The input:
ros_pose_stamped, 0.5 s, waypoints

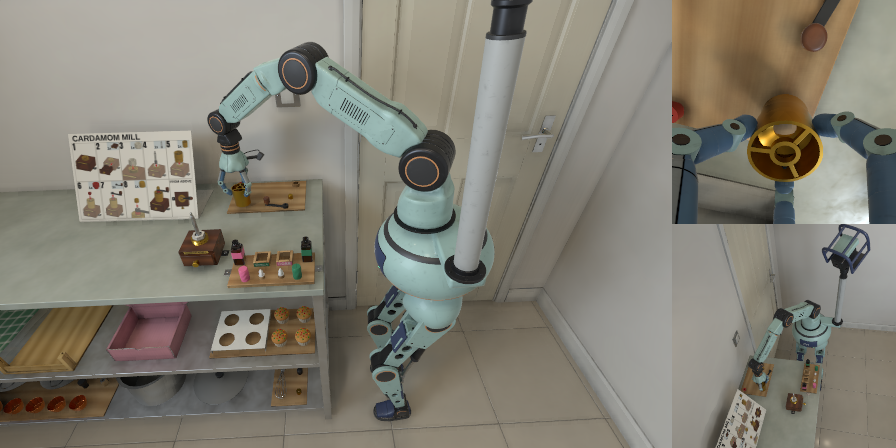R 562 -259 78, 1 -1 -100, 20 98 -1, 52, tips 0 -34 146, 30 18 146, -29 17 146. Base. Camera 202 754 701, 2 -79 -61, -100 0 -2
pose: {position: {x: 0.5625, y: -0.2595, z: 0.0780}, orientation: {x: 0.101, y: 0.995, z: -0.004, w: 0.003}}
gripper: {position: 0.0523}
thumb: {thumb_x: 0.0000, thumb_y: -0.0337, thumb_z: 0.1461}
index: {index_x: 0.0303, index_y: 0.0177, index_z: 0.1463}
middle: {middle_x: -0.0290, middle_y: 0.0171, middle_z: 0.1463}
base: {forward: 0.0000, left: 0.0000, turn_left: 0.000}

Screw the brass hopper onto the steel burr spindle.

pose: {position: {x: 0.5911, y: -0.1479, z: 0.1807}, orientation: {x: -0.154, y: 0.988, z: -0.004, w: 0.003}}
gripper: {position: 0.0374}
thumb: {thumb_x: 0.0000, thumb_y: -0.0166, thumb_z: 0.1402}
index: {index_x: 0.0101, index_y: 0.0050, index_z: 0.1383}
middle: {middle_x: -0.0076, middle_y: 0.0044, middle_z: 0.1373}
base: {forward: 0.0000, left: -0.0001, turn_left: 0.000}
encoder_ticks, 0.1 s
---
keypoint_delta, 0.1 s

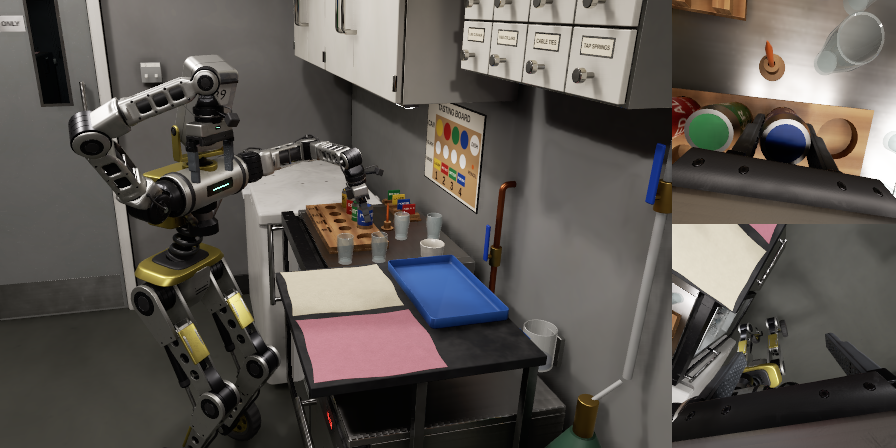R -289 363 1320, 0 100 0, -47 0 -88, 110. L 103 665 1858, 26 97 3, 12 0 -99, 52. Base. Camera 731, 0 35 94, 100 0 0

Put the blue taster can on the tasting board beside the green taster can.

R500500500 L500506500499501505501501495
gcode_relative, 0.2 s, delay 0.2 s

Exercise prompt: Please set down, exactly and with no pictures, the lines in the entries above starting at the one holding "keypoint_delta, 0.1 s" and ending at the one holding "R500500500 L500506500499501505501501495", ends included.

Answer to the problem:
keypoint_delta, 0.1 s

R -289 363 1320, 0 100 0, -47 0 -88, 110. L 103 665 1858, 26 97 3, 12 0 -99, 52. Base. Camera 731, 0 35 94, 100 0 0

Put the blue taster can on the tasting board beside the green taster can.

R500500500 L500506500499501505501501495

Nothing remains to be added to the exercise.